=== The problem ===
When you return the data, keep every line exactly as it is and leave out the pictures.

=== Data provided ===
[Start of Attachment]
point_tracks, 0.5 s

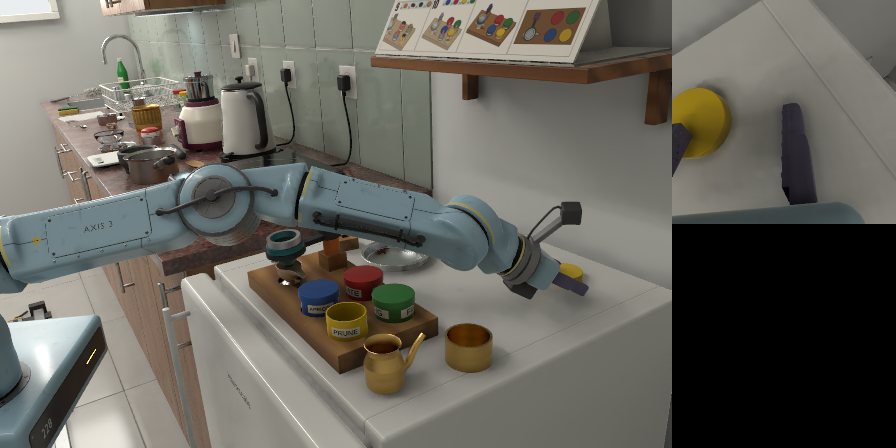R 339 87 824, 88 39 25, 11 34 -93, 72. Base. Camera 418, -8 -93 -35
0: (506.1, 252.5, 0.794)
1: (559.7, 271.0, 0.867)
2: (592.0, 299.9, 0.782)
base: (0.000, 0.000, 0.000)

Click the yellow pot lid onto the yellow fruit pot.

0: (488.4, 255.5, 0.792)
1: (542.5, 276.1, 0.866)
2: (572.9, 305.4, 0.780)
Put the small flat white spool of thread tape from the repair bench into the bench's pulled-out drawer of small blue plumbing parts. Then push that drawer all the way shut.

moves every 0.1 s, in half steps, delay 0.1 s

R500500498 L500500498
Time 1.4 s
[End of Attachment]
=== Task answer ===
point_tracks, 0.5 s

R 339 87 824, 88 39 25, 11 34 -93, 72. Base. Camera 418, -8 -93 -35
0: (506.1, 252.5, 0.794)
1: (559.7, 271.0, 0.867)
2: (592.0, 299.9, 0.782)
base: (0.000, 0.000, 0.000)

Click the yellow pot lid onto the yellow fruit pot.

0: (488.4, 255.5, 0.792)
1: (542.5, 276.1, 0.866)
2: (572.9, 305.4, 0.780)
Put the small flat white spool of thread tape from the repair bench into the bench's pulled-out drawer of small blue plumbing parts. Then push that drawer all the way shut.

moves every 0.1 s, in half steps, delay 0.1 s

R500500498 L500500498
Time 1.4 s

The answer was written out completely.